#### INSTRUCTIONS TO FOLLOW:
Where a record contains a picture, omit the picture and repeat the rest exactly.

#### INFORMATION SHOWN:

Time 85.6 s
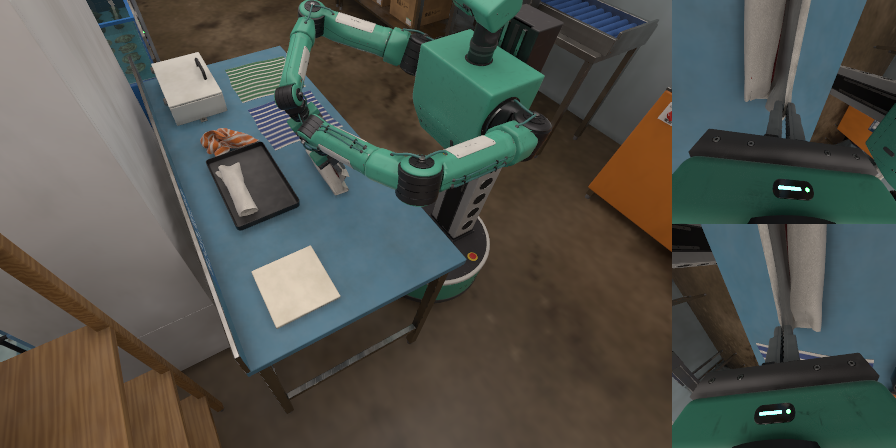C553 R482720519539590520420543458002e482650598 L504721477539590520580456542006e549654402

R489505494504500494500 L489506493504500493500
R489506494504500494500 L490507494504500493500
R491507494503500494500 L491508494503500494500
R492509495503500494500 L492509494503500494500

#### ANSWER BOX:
Time 85.6 s
C553 R482720519539590520420543458002e482650598 L504721477539590520580456542006e549654402

R489505494504500494500 L489506493504500493500
R489506494504500494500 L490507494504500493500
R491507494503500494500 L491508494503500494500
R492509495503500494500 L492509494503500494500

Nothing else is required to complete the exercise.